In April, 2021, Silver Law Group and the Law Firm of David Chase filed the first arbitration claims on behalf of investors who lost virtually their entire life savings in fixed and variable annuity insurance products sold by Northstar Financial Services (Bermuda).

The offshore Northstar Bermuda is now in court-ordered liquidation proceedings with anticipated debts of $265 million, after relying for years on U.S. brokerages to pitch its risky investment products to unsuspecting investors as being safe and secure.

The complaints, filed with the Financial Industry Regulatory Association (FINRA) seek compensatory and punitive damages against the brokerage firm and the brokers who sold the claimant-investors on Northstar annuities without properly warning about the risks involved in off-shore investment or adequately investigating the “complex, risky, speculative, and illiquid nature” of Northstar’s investment products.

The claimants are all longtime clients with modest investment portfolios. Residents of South America, they sought protections from the market volatility in their home countries by putting the bulk of their life savings in U.S.-backed certificates of deposit or money market funds. Beginning in 2013, however, these claimants were directed by their respective brokers to liquidate those investments and buy Northstar’s fixed rate investment products, Global Interest Accumulator and/or Global Advantage III. The brokers, who earned higher sales commissions by pushing Northstar, recommended to the investors that the offshore annuities carried the same equal protections as a CD but with a higher monthly yield.

While the brokers recommended that they had thoroughly investigated and understood Northstar’s investment products, according to the complaints:

“Unfortunately, Northstar was not truly operated or structured as conservatively as Respondent represented in its sales pitch.  Moreover, due to Northstar offering “offshore” investments, investors such as Claimant did not benefit from the protections traditionally offered by U.S. securities regulators.  Rather, many of the assets held by this company could be, and ultimately were, funneled into insiders’ pockets via self-dealing transactions and risky investments.”

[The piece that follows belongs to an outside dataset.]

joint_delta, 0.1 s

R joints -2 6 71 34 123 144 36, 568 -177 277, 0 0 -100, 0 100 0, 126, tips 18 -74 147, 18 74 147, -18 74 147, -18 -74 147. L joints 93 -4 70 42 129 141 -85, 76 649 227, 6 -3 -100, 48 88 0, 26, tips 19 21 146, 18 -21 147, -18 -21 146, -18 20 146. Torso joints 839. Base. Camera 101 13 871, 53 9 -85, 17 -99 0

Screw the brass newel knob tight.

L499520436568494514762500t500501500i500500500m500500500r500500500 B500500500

The allegations against the brokerage firm include breach of fiduciary duty; negligence and negligent misrepresentation; overconcentration; and failure to supervise. Broker-dealers are supposed to recommend only suitable investments to their clients and perform due diligence on the products they sell. FINRA-registered brokers and firms are subject to arbitration to resolve disputes.

The claimants have lost their annuity principals and the interest earned. In September 2020, an insolvency petition was filed in the Supreme Court of Bermuda to initiate liquidation proceedings as Northstar investors, alarmed by a U.S. Department of Justice investigation of its owner, experienced suspended monthly income payments, illiquidity, and inability to surrender their policies.

Northstar was established in 1998 as Nationwide Financial Services (Bermuda). To differentiate its fixed-rate and variable-rate annuity investment products, Northstar touted Bermuda’s favorable tax breaks that were typically unavailable to U.S. investors while assuring clients that a “segregated account structure” insulated investors from risk. In 2015, for instance, Northstar’s then-Chief Marketing Officer boasted in an internal newsletter that “Bermuda is widely recognized as the jurisdiction of choice for the global insurance and reinsurance industries, largely because its legislative framework is focused on ensuring that policyholders are always protected.”

Northstar’s ultimate collapse was accelerated by the company’s sale to now-convicted fraudster Greg Lindberg, who in 2018 acquired Northstar through his Bermuda holding company BMX Bermuda Holdings, Ltd. Lindberg’s interest in Northstar was part of the billion-dollar empire of insurance and annuity companies he amassed under the names Global Bankers and Global Growth. Bermuda court documents indicate that shortly after Lindberg acquired Northstar Financial Services, he “reallocated the assets by investing in “illiquid equity and debt instruments, mainly in special purpose vehicle structures, under the control of Mr. Lindberg, in the U.S.”

Lindberg is now in prison after a DOJ investigation led to his March 2020 conviction for conspiracy to commit honest services wire fraud and bribery concerning his dealings with an official from the North Carolina Department of Insurance.

Northstar offered a wide range of fixed-rate and variable-rate investment, insurance, and/or annuity products, including, but not limited to:

  • Global Interest Accumulator
  • Global Advantage Plus Series
  • Global Advantage Select
  • Global VIP Elite
  • Global Index Product

Silver Law Group and the Law Firm of David Chase are investigating other U.S. brokerages that face potential liability after pitching Northstar’s fixed and variable rate annuity products in the last decade, including Bankoh Investment Services; J.P. Morgan Securities; and Ocean Financial Services.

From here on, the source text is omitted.